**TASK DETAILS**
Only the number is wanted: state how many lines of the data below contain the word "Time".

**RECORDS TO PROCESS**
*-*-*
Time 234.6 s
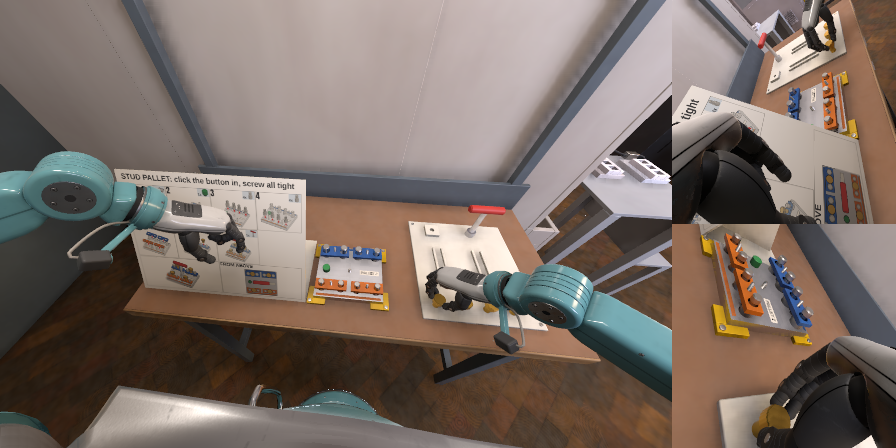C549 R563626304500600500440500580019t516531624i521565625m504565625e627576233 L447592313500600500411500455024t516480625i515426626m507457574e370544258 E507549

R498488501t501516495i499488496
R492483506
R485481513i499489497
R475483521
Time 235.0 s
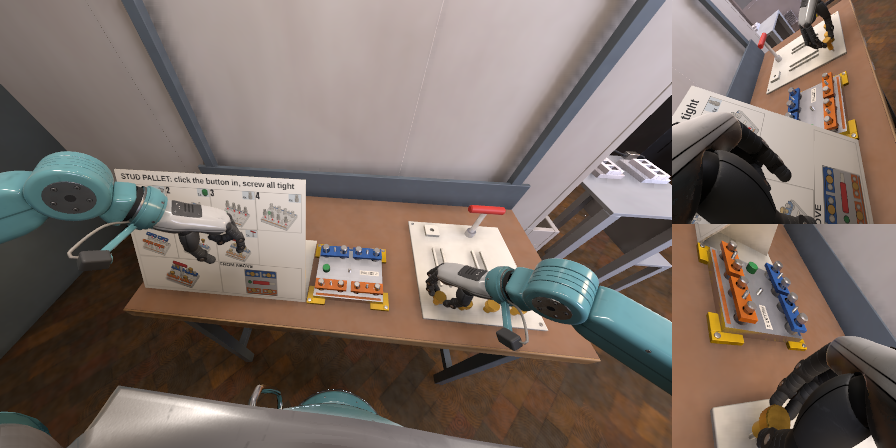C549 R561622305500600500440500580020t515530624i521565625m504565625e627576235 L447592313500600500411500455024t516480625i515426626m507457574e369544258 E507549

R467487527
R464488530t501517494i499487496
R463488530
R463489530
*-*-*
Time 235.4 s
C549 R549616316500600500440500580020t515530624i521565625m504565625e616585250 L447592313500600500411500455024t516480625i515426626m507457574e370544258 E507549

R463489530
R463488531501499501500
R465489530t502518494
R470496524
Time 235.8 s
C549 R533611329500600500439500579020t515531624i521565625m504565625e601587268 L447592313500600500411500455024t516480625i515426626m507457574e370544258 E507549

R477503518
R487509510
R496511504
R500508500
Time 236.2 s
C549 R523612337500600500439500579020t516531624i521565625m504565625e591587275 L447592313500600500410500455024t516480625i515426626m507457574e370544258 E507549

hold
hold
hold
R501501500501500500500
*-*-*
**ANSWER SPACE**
5